From the outset, the FHP leadership have done their utmost to prevent a confrontation with the government, calling 10 limited strikes last year over the same demands and issuing the usual lame appeals to the government. The FHP claimed that this month’s indefinite strike, which was in response to the rising anger of its members, would pressure the government and force it grant health workers’ demands.

Last week’s court injunction and the repressive essential service decree makes clear the urgent necessity for the working class to conduct a unified political fight against the government and the crisis-ridden capitalist system. Improvements in the working conditions and wages of health employees, and the working class as whole, as well as the defence of democratic rights, including the right to strike, cannot be won without preparing such a struggle.

The global surge of COVID-19 has crippled the Sri Lankan economy and seen the cash-strapped government use every means to try and impose the burden of the crisis on the back of the working people. Like every government globally, the Colombo regime has embraced the criminal, profit-driven “live with the virus” policies.

The FHP’s shutdown of the health workers national strike is a crucial experience, not just for health employees but the entire working class. It follows the teachers unions’ betrayal of the 100-day national online teaching strike.

Not a single Sri Lankan trade union has expressed its solidarity with the health workers strike nor come to its defence. All of them are maintaining a deathly silence over the government’s repressive essential service decree.

Once again, the health workers’ strike demonstrates that militancy and determination alone are inadequate. Workers need to seriously turn to build their own independent organisations—workplace action committees—to take the struggle into their own hands.

As the Health Workers Action Committee February 10 statement titled “Mobilise the working class to support Sri Lankan national health strike” declared: “Action committees must be built in every health institution with democratically elected representatives, independent of the trade unions and their bureaucrats.”

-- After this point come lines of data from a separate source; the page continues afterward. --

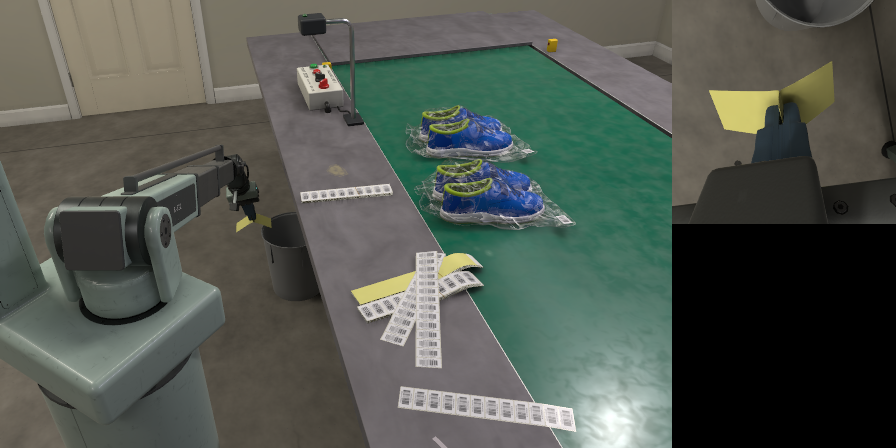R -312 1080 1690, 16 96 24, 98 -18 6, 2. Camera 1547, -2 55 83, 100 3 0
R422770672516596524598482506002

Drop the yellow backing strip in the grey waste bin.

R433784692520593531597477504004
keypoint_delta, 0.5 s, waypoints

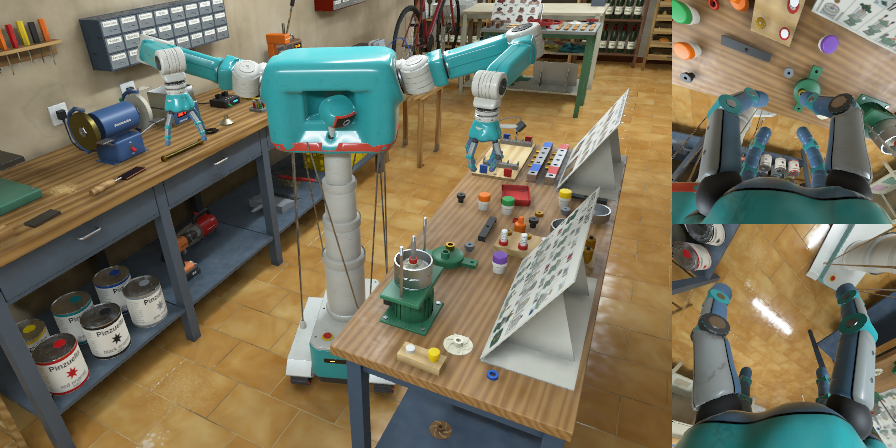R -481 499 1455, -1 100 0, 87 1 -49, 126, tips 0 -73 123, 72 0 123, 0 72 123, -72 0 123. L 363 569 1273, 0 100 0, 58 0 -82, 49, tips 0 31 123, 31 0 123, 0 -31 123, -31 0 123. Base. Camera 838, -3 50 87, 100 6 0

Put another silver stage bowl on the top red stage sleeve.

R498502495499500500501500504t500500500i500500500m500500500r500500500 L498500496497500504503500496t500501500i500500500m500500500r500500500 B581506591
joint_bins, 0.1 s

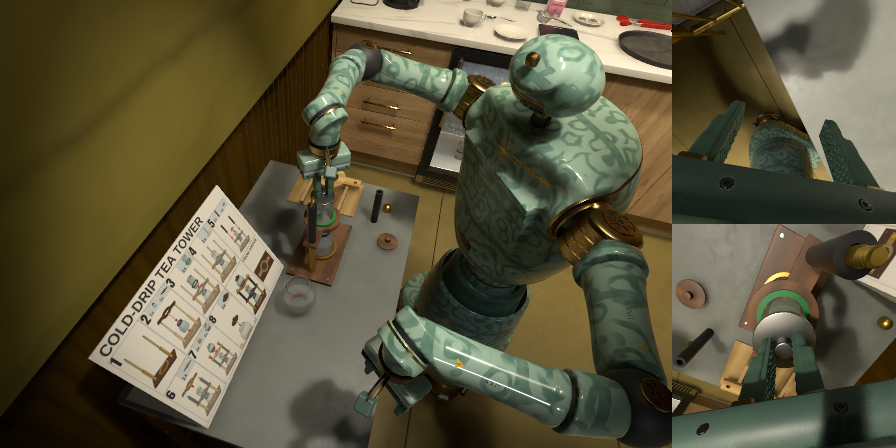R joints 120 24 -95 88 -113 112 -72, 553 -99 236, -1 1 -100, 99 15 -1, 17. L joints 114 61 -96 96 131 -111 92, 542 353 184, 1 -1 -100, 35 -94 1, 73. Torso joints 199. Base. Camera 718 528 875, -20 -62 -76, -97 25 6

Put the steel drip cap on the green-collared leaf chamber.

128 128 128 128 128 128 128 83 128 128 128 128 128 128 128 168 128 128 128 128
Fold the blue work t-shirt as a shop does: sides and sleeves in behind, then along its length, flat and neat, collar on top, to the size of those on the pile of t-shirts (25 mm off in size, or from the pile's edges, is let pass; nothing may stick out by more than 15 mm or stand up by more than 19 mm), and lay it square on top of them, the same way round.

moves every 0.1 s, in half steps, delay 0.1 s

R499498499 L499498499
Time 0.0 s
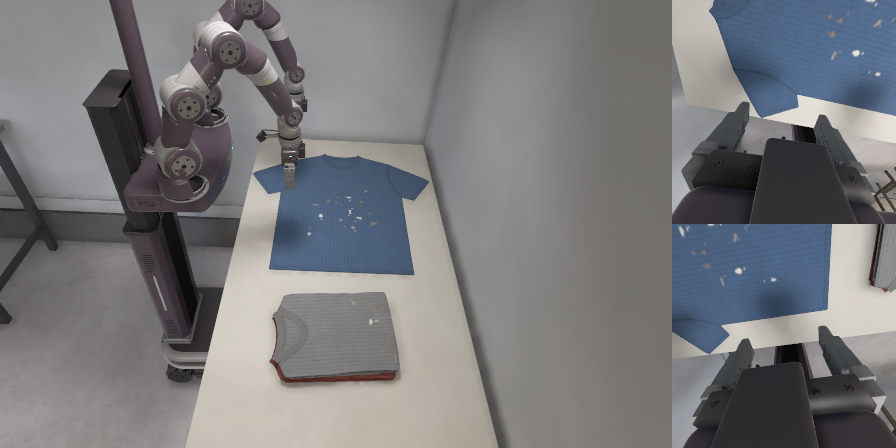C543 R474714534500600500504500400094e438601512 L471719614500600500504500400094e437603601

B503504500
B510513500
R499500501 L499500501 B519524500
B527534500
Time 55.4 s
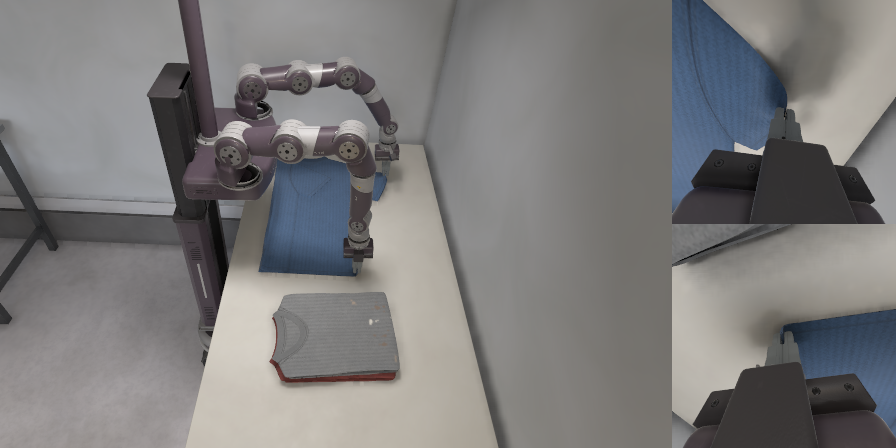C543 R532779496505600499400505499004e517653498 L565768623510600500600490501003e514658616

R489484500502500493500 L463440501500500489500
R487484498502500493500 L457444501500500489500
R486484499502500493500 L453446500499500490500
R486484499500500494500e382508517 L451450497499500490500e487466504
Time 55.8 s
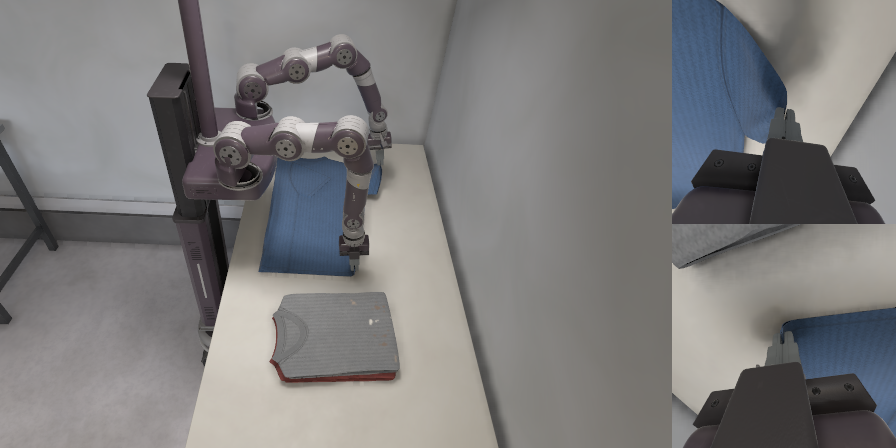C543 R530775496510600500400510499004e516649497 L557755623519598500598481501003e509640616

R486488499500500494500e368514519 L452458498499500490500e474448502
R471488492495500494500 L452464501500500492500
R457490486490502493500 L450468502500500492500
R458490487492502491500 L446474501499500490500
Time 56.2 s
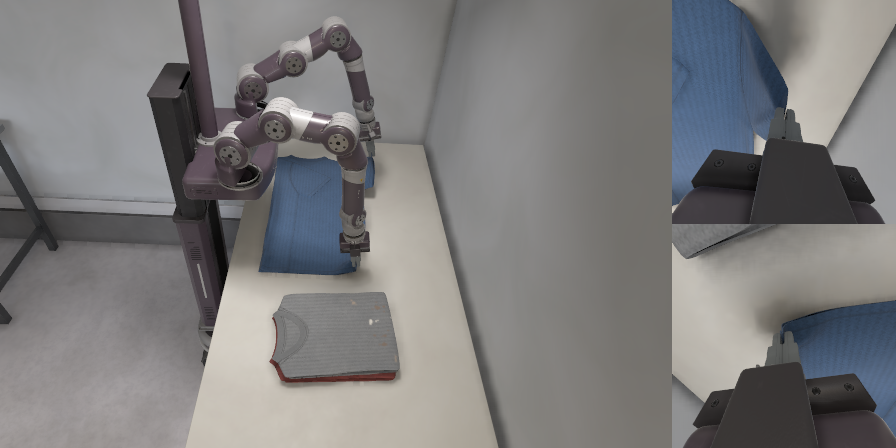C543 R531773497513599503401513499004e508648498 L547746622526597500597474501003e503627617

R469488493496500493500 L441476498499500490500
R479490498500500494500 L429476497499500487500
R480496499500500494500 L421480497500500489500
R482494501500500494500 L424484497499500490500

The statement also emphasised that there is no national solution to the crisis of Sri Lankan or global capitalism and that workers must fight for an international socialist program, uniting with their international class brothers and sisters, against pandemic, war and social inequality.

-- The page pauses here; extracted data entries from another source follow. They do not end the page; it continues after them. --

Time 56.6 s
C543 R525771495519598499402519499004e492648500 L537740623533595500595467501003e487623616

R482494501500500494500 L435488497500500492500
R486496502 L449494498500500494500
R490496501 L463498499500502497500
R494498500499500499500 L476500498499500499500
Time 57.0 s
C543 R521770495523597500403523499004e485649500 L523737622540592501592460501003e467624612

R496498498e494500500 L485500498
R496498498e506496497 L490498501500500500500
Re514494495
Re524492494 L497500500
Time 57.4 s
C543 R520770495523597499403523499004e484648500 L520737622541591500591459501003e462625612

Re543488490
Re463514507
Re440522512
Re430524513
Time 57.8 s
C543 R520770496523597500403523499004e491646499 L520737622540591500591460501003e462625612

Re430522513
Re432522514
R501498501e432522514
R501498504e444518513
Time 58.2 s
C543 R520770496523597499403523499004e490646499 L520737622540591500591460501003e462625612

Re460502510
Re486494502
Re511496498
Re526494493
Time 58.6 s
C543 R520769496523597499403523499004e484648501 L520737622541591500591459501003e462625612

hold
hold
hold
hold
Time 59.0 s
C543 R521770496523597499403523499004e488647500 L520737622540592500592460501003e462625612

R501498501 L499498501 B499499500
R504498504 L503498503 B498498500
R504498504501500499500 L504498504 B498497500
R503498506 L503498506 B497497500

Several health workers spoke with the WSWS this week, angrily denouncing the FHP betrayal.

A nurse from Badulla Hospital said: “[President Rajapakse] gave promises but nothing was implemented. This time also the unions are only demanding a promise. It’s clear that we can’t do it through the isolated struggles of trade unions to defeat these repressive laws. We need a broad alliance of working people.”

A male nurse from Kandy Hospital said workers needed a unified struggle. “Scabbing trade unions, such as JVP, were exposed. Rising inflation means we must demand a high wage increase as well as compensation for inflation, otherwise there’s no point to a wage demand. The trade unions are dividing the workers rather than uniting them. In contrast, we have to unite with all sections of workers and all grades in the health sector in order fight draconian laws like essential services measures.”

A Gampola Hospital nurse said, “The rich have a good time, even during the pandemic, and the poor suffer a lot. The cost of living is rising and aggravating our situation day by day. Our wages are stagnating that’s why workers are furious and why health workers enthusiastically participated in the strike. All workers, irrespective of the grades and sectors, are in the same boat… The capitalist class is always winning but we cannot allow this. The trade unions do not speak for us.”

A psychiatric ward nurse from Kandy Hospital commented: “The role being played by the trade unions is disgusting. If they called for a vote, an absolute majority of nurses would have voted to continue the struggle. Workers all face the same questions, such as the cost of living, but the burning issue is a unified struggle, which the trade unions totally opposed. The government benefits from that.”